Es un astro como los demás, sostenido en el espacio por las atracciones recíprocas de todos ellos. Es uno de los planetas que gravitan en torno al Sol, alrededor del cual describe una órbita eclíptica, y tiene a su vez un satélite, la Luna.

La Tierra no es perfectamente esférica, sino un elipsoide achatado, cuyo diámetro es diferente según el sitio donde se mida, siendo menor en los polos que en el ecuador. El diámetro más corto mide 12.640 Km, y corresponde al que une al polo norte y el polo sur. El diámetro ecuatorial (perpendicular en el punto medio del anterior) tiene una longitud de 12.683 Km

Se sabe que nuestro globo está formado por una corteza sólida de relieve accidentado, que no alteran la forma general del elipsoide. También está constituido por un manto rocoso, y frágil en su parte más cercana a la corteza. Esta capa influye en el movimiento de las placas continentales. Luego del manto, viene el núcleo externo, que está compuesto por hierro y níquel, este núcleo se encuentra en estado líquido. Su ancho es de 4.600 Km

Más adentro de la Tierra se encuentra el núcleo interno que está integrado por hierro y níquel; distinto que el núcleo externo, se encuentra en estado sólido. Su radio mide 1.250 Km

La Tierra está animada de dos movimientos principales: uno de rotación sobre su eje, y otro de traslación alrededor del Sol. En virtud del primero, si consideramos un lugar determinado de la superficie terrestre, unas veces estará recibiendo los rayos solares, mientras que la otra quedará sumergida en la sombra propia del planeta; esto da lugar a la sucesión de los días y las noches. También se llama día al tiempo que tarda en dar una vuelta completa sobre su eje, unidad que se divide en veinticuatro horas.

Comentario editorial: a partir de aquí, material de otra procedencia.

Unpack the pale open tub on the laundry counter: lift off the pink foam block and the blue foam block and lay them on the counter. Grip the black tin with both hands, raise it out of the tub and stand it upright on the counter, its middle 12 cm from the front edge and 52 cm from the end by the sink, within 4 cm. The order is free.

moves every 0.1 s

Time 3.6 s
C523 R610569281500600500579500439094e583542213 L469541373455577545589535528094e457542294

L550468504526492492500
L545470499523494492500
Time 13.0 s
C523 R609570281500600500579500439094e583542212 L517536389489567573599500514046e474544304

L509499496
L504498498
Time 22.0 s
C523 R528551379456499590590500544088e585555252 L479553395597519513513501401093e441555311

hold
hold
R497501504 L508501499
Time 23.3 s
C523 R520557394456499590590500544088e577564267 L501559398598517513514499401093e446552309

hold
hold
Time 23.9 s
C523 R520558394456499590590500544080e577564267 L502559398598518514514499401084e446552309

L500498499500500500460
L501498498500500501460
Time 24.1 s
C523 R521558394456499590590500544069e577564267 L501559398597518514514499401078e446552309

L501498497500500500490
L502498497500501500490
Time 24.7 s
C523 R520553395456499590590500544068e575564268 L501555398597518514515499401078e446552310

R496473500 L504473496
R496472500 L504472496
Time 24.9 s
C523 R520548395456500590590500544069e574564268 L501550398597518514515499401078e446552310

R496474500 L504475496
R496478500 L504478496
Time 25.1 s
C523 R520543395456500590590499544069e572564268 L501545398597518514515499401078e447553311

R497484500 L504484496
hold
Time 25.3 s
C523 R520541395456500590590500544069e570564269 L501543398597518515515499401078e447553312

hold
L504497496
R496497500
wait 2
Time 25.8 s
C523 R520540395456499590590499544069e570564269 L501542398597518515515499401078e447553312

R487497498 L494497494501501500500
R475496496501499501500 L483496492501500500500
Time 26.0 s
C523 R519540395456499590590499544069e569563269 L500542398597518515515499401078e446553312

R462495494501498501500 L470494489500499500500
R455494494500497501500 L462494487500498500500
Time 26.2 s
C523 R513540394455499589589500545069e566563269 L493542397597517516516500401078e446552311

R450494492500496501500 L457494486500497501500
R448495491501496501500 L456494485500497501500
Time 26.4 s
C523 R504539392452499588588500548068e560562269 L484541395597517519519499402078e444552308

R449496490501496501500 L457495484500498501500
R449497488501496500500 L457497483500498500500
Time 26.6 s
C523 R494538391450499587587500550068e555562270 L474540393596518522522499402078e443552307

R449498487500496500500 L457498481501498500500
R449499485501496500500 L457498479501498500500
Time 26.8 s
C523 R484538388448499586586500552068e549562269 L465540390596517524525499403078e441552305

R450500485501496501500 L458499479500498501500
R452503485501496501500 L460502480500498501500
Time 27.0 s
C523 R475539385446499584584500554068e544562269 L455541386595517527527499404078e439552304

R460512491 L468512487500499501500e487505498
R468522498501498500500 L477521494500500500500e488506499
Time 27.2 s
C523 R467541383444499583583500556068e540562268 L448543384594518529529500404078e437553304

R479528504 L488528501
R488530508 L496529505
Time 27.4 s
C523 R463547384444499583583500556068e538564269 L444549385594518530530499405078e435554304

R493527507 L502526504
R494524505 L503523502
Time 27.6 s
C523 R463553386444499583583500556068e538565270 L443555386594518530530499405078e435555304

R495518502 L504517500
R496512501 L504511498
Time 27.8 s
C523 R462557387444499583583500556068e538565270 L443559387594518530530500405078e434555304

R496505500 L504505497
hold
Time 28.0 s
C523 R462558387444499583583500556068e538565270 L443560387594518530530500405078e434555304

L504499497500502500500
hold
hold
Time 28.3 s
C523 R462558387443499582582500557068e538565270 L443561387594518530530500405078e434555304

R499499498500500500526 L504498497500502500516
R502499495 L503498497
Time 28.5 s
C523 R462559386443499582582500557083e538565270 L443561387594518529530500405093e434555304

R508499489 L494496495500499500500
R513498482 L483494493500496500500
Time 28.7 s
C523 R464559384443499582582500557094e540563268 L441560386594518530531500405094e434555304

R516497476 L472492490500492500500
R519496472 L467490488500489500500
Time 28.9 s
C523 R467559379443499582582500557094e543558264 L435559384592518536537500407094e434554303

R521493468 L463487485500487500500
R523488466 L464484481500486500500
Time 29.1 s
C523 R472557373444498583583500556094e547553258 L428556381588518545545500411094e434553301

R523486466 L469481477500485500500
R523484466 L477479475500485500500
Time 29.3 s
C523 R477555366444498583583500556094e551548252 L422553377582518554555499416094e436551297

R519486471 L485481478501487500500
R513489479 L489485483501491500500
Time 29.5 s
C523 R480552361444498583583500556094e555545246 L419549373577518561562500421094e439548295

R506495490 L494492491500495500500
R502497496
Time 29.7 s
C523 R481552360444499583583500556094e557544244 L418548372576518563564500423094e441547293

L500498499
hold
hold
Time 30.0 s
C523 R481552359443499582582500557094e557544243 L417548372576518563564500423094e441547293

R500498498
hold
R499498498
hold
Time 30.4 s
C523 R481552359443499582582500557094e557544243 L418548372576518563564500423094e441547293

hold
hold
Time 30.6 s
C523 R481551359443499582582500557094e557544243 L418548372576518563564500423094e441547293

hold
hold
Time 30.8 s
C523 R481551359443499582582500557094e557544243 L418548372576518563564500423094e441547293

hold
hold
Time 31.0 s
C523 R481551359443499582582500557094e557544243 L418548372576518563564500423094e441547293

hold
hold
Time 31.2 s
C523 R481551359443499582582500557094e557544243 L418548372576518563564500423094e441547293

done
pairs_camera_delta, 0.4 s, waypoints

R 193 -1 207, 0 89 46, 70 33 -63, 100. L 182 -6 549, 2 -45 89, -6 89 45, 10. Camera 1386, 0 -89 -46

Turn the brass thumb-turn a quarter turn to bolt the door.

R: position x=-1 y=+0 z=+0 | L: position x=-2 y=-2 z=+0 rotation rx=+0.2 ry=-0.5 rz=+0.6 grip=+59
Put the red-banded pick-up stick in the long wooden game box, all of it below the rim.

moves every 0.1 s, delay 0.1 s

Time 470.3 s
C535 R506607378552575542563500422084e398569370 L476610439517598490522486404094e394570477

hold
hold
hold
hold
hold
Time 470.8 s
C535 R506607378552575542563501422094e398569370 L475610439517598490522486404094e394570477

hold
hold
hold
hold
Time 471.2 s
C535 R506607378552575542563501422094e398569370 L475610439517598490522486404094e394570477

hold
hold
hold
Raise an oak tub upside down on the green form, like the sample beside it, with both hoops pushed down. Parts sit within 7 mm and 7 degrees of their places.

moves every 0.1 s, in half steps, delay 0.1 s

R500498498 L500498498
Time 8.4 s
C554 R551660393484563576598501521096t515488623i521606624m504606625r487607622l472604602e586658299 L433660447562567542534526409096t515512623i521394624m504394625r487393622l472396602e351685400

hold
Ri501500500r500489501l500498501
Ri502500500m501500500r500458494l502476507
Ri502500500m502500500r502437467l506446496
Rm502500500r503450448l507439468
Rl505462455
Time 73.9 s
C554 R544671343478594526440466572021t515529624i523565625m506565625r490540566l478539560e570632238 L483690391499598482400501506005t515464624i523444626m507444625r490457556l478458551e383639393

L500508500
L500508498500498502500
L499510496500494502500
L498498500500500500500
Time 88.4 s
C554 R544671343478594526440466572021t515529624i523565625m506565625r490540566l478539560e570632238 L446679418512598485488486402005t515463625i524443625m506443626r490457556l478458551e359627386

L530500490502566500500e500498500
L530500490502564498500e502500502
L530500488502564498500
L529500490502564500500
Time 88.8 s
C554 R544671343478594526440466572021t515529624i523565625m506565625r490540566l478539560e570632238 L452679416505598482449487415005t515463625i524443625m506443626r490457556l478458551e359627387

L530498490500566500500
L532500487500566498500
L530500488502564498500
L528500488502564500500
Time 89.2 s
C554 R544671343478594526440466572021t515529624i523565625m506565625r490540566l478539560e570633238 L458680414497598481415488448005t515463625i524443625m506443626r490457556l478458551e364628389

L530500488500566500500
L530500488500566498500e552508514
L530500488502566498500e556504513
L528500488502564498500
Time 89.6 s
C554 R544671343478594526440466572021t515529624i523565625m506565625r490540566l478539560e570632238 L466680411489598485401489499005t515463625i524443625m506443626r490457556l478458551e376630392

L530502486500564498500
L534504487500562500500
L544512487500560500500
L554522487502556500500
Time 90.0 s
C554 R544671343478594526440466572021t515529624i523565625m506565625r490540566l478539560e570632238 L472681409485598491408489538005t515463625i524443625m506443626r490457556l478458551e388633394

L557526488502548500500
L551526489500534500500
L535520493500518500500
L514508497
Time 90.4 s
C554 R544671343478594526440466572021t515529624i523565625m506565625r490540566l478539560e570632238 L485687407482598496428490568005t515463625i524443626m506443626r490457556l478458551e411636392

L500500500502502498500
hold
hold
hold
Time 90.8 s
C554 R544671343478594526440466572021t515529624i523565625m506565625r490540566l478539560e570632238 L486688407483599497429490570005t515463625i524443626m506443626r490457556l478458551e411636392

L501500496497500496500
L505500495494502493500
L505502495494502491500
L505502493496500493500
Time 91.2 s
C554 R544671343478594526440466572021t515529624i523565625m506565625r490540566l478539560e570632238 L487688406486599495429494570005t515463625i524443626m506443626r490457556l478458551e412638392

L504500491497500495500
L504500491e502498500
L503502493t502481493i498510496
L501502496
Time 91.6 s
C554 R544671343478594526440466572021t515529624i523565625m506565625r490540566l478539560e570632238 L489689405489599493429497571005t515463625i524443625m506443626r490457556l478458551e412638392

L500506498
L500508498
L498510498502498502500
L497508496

El plano en que está situada en órbita de la Tierra, o plano de la eclíptica, no coincide con el plano del ecuador terrestre, sino que forma con él un ángulo de veintitrés grados y veintisiete minutos, que se llama oblicuidad de la eclíptica. Si no existiera esa oblicuidad, es decir, si el eje de rotación de la Tierra fuera perpendicular al plano de la eclíptica, los lugares próximos al ecuador recibirían los rayos solares verticalmente, mientras que a los situados cerca de los polos llegarían muy oblicuos, lo que originaría los distintos climas, cálidos los primeros, y fríos los segundos, pero en todos ellos el día y la noche tendría la misma duración de doce horas cada uno, cualquiera que fuese la posición de la Tierra en su órbita. Más por efecto de dicha oblicuidad de la eclíptica, el eje terrestre está inclinado respecto de ella, por cuyo motivo, cuando la Tierra está en determinada posición, el hemisferio boreal recibirá los rayos con menos inclinación que el austral, los días se harán en aquél más largos que las noches, y cuanto más nos acerquemos al polo, en proximidad el día durará veinticuatro horas, es decir no será nunca noche. En el hemisferio sur sucederá lo contrario: las noches serán más largas, y las cercanías del polo estarán siempre sumergidas en la sombra.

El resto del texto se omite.